At the time, ethnic nationalism was pitted against an alternative vision of citizenship: civic nationalism. It is worth briefly outlining how the two differed.
Civic nationalists draw on long-standing liberal ideas that prioritize a shared political identity based on citizenship inside the stable territorial unit of a democratic state. The state should aspire -- at least in theory -- to be neutral towards ethnic minorities, and their languages and cultures.
Civic nationalism is premised on individual rights, social equality and tolerance. Its downside is an inherent tendency to atomize societies into individuals, and cultivate consumption over other social values. That has made it easier for powerful corporations to capture the political system, leading to the emergence of neoliberal capitalist economies.Minorities scapegoated
Ethnic nationalists, by contrast, believe in distinct peoples, with a shared heritage and ancestry. Such nationalists not only resist the idea that other groups can integrate or assimilate, but fear that they might weaken or dissolve the ties binding the nation together.

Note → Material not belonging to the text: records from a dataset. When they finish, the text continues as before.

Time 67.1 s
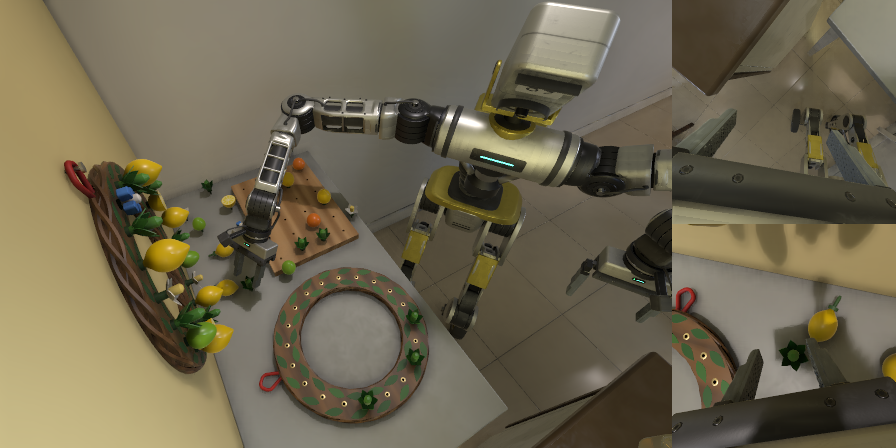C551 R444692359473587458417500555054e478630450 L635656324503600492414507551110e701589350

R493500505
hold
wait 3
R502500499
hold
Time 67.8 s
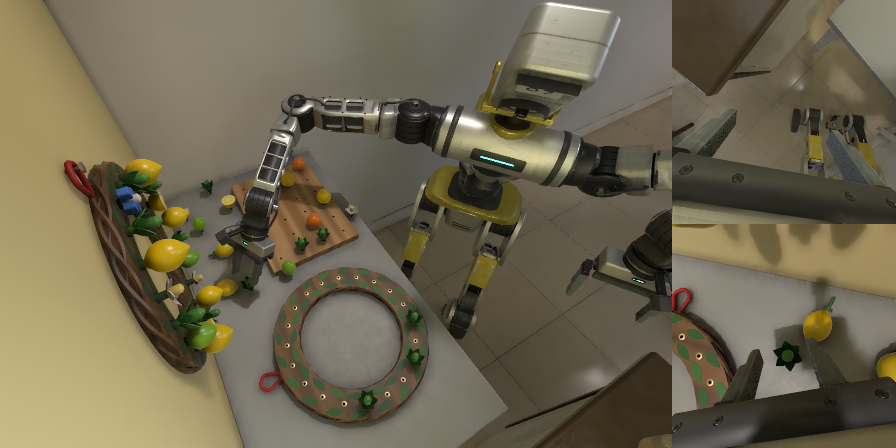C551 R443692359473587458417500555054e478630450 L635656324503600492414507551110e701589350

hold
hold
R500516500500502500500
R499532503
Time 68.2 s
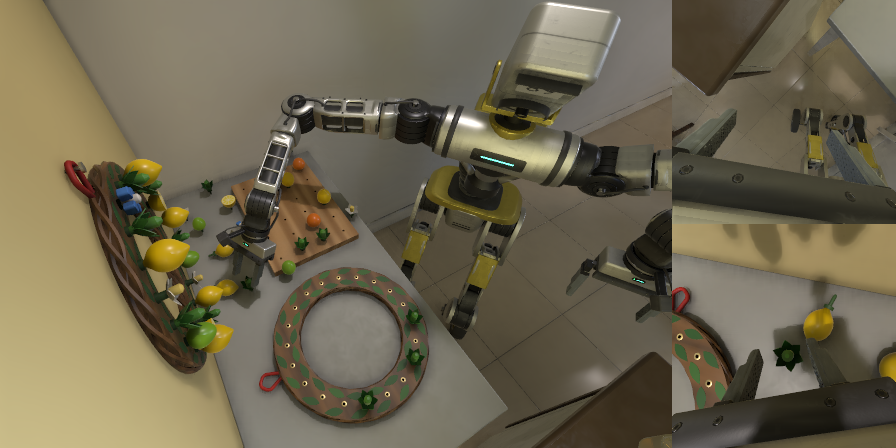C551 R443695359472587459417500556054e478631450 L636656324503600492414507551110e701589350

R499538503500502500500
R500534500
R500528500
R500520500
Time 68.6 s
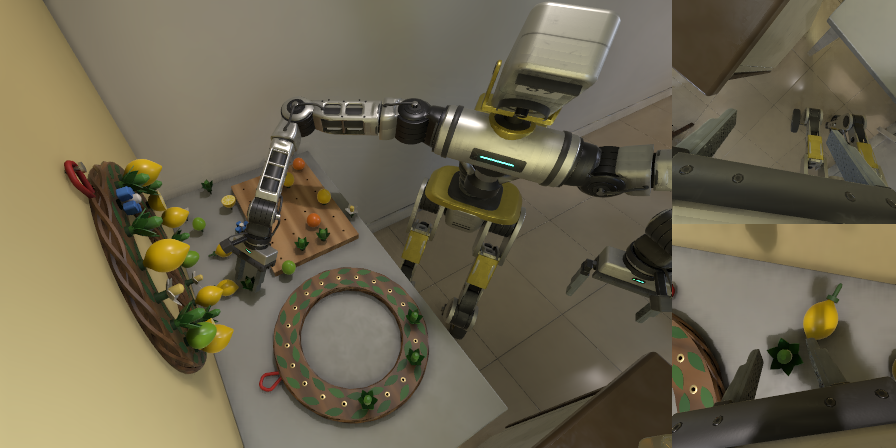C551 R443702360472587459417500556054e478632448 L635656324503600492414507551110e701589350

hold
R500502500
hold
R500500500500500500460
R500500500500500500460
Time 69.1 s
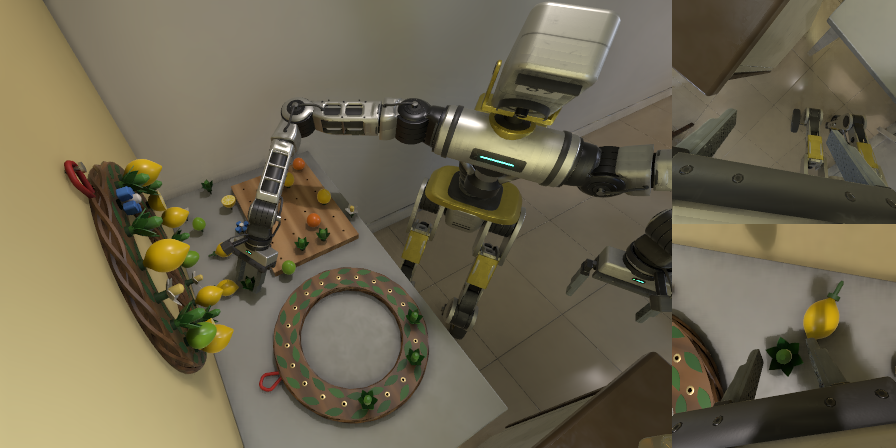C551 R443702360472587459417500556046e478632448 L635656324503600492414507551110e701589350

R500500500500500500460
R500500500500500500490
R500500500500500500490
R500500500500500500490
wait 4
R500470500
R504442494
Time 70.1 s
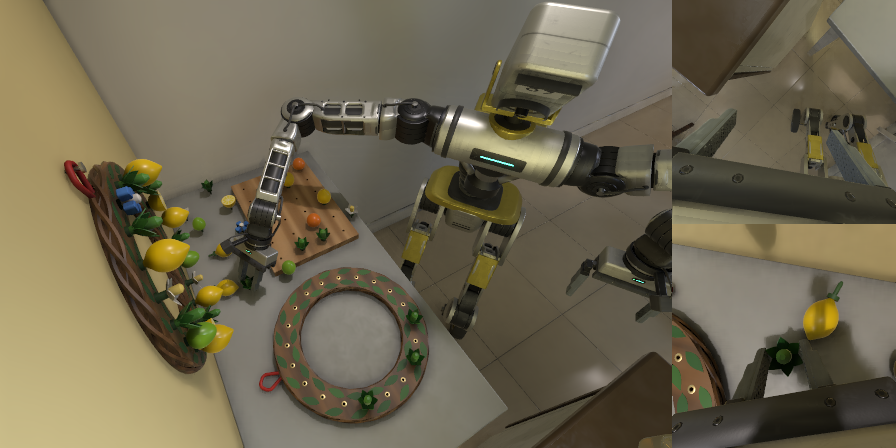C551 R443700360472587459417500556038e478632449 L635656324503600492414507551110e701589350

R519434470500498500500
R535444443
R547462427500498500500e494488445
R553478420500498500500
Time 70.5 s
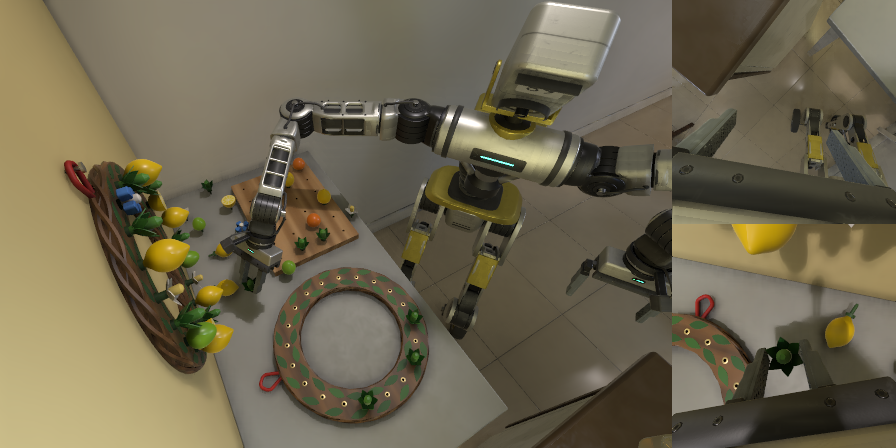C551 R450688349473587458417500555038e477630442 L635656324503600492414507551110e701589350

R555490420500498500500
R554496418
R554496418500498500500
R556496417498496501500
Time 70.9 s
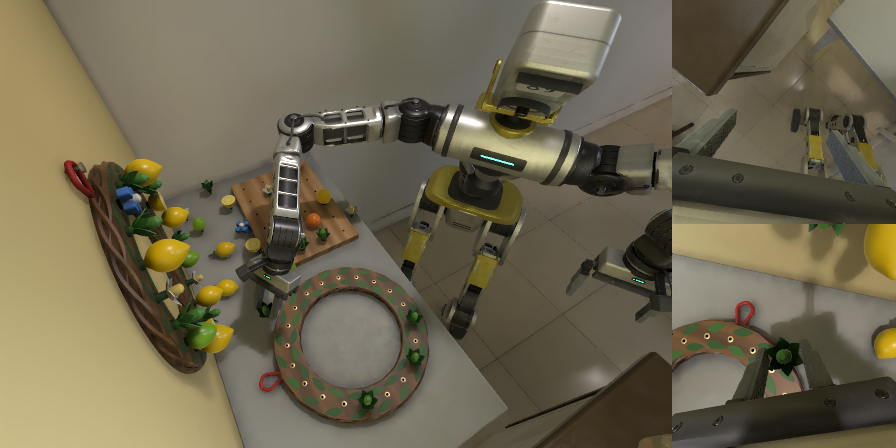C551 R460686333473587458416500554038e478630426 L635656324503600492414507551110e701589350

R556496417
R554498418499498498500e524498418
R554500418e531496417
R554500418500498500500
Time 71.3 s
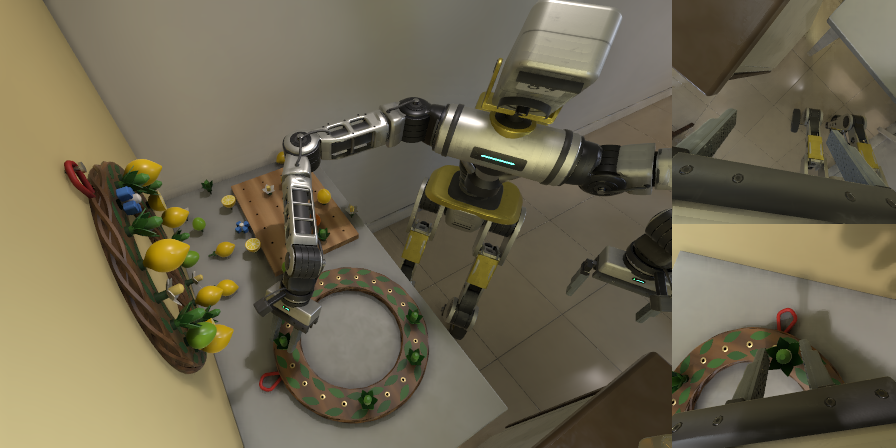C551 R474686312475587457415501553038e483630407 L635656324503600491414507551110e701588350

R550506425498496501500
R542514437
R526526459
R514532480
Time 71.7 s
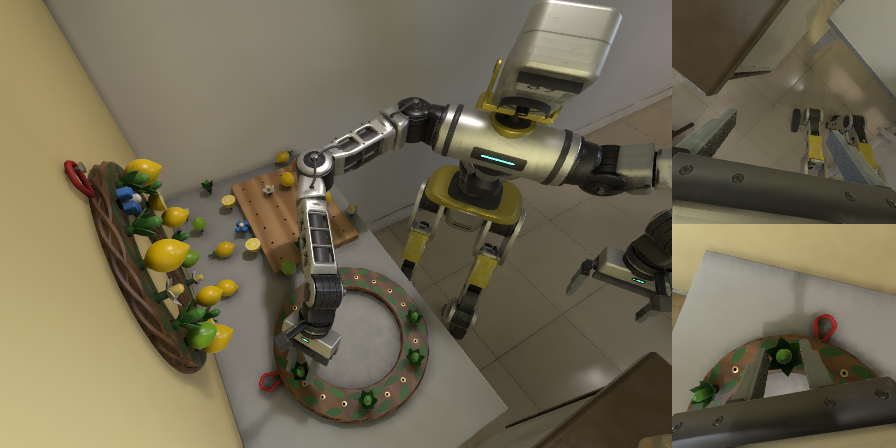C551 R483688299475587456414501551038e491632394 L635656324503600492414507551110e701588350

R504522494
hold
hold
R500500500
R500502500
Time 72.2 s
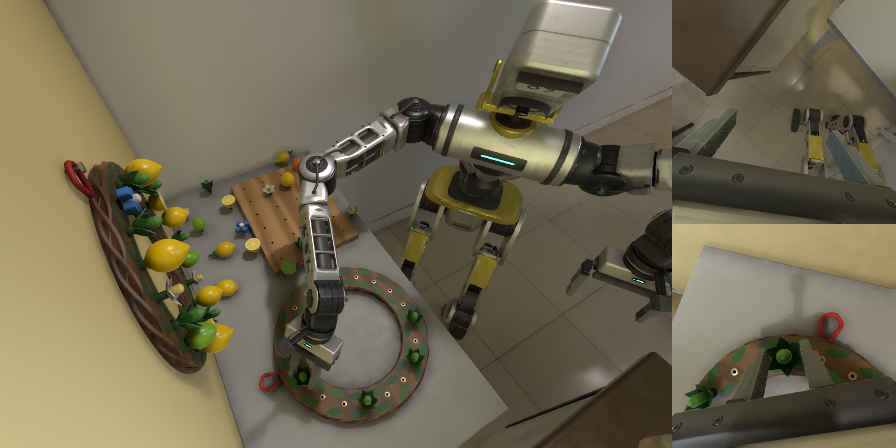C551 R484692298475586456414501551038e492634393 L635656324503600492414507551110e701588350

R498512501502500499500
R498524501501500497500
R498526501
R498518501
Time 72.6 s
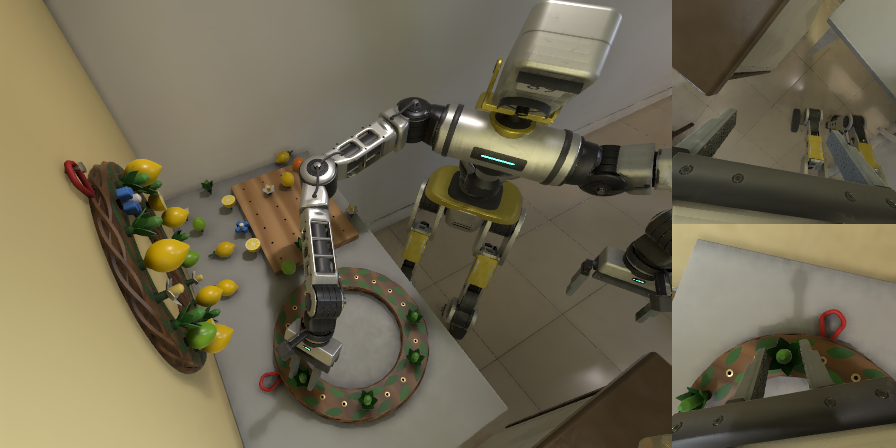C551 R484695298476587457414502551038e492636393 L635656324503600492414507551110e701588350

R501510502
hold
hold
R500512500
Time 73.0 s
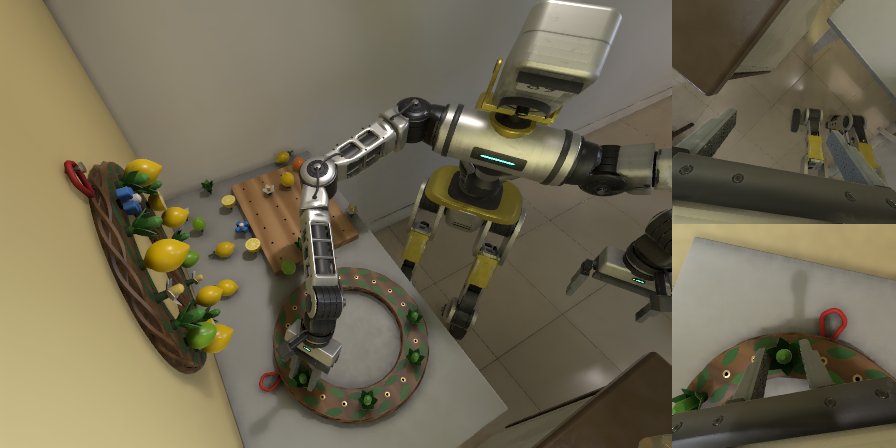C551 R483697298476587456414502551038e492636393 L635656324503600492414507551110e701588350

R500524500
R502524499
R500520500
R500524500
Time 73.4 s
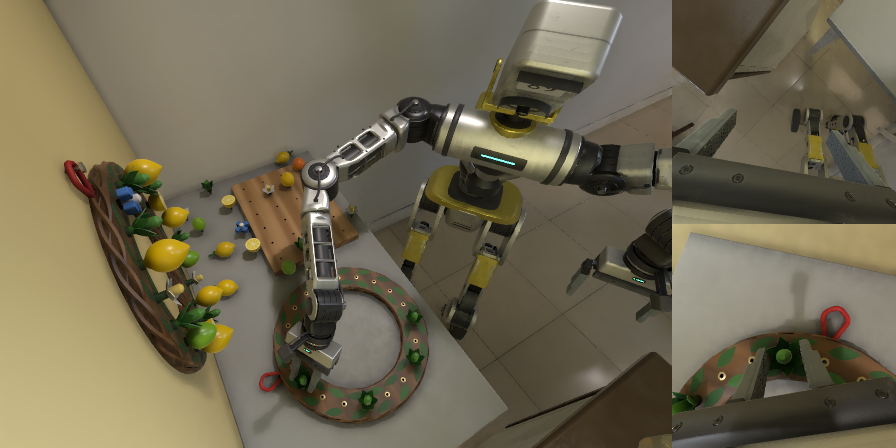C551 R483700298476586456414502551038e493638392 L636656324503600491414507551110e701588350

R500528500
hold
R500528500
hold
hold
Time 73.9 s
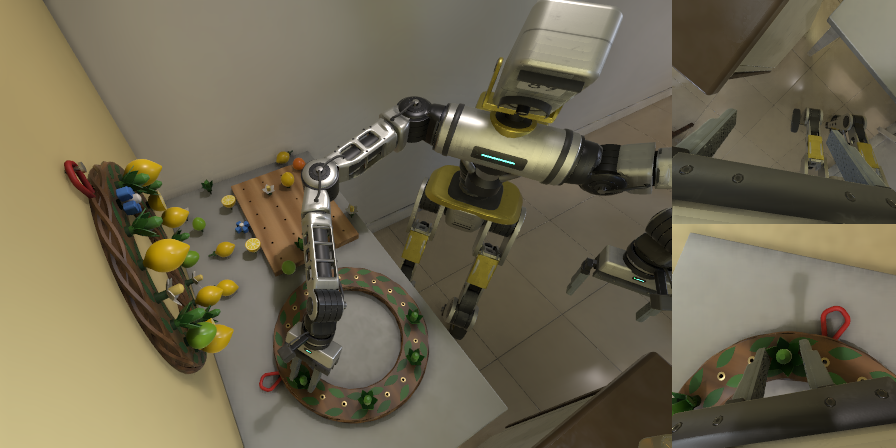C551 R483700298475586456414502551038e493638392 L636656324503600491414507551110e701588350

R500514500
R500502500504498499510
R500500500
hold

Ethnic nationalists therefore accentuate an imagined collective will belonging to the dominant ethnic group that guides its destiny; emphasize threats from external enemies and subversion from within by those opposed to the values of the core group; encourage the militarization of the society to cope with such threats; and anxiously guard existing territory and aggressively seek to expand borders to increase the nation's resilience.